Memphis Grizzlies: Golden State's 2024 First-Round Pick

16 of 31

    MEMPHIS, TN - DECEMBER 31: Desmond Bane #22 high fives Ja Morant #12 of the Memphis Grizzlies during the game against the New Orleans Pelicans on December 31, 2022 at FedExForum in Memphis, Tennessee. NOTE TO USER: User expressly acknowledges and agrees that, by downloading and or using this photograph, User is consenting to the terms and conditions of the Getty Images License Agreement. Mandatory Copyright Notice: Copyright 2022 NBAE (Photo by Joe Murphy/NBAE via Getty Images)
    Joe Murphy/NBAE via Getty Images

    Desmond Bane has played himself into Ja Morant and Jaren Jackson Jr. waters. This is not to say he's an MVP or Defensive Player of the Year candidate. It's to say the Memphis Grizzlies wouldn't move him in just any ol' blockbuster—or any blockbuster at all.

    Taking that view would be iffy if they didn't have the ammo to complete a bigger trade without including one of their three best players. They do. They have all their own first-round picks, a smorgasbord of interesting rookie-scalers (Ziaire Williams, Santi Aldama, David Roddy, Jake LaRavia) and easy-to-swallow salary-matchers.

    The 2024 first-round pick from Golden State beats out everything and everyone else realistically on the table. It is top-four protected next year, top-one protected in 2025 and then unprotected in 2026, potentially making it a sleeper crown jewel.
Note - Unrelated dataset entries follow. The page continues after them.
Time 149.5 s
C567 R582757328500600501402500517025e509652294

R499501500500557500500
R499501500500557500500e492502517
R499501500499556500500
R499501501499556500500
    Banking on the implosion of a Stephen Curry-piloted team isn't what you'd call good business. But the Warriors are both aging and approaching a crossroads. Curry turns 35 in March. Klay Thompson turns 33 in February. Draymond Green turns 33 in March—and will enter free agency over the summer (player option). The supporting cast is not populated with sure things. That includes Jordan Poole.

    Visions of simultaneously dominating two timelines have given way to a reality check. Golden State's performance is evening out, but not on the back of its youth. Poole and Jonathan Kuminga won't seamlessly prop open the contention window if the Warriors fall off and/or lose Green to the open market. They're more likely to need a trade of their own than they are to remain on the treadmill of title-chasing without shaking up the core.

    At the very least, the future of Golden State is not without uncertainty. And that's a boon for the Grizzlies.

Miami Heat: 2027 First-Round Pick

17 of 31

    MIAMI, FLORIDA - DECEMBER 10: Tyler Herro #14 and Jimmy Butler #22 of the Miami Heat look on during the first half of the game against the San Antonio Spurs at FTX Arena on December 10, 2022 in Miami, Florida. NOTE TO USER: User expressly acknowledges and agrees that, by downloading and or using this photograph, User is consenting to the terms and conditions of the Getty Images License Agreement. (Photo by Megan Briggs/Getty Images)
    Megan Briggs/Getty Images

    Tyler Herro might very well be the correct pick even after signing his extension. Poison pill deals make trades harder to complete if neither team is working with a truckload of cap space, but they're not impossible.

    Prospective Herro trades are still far more likely over the offseason, when he represents $27 million in outgoing salary. That's assuming he's up for grabs at all. He has become so instrumental to the Miami Heat's offense that he now may be viewed in the same terms as Bam Adebayo and Jimmy Butler.

    In the absence of another red-carpet youngster, draft picks are this team's most valuable currency. It's just a matter of choosing which one.

    This year's pick is somewhat alluring. The Heat would have to unprotect it, since they owe another first to Oklahoma City in 2025, and that's not a throwaway decision when they're floating around Eastern Conference play-in territory.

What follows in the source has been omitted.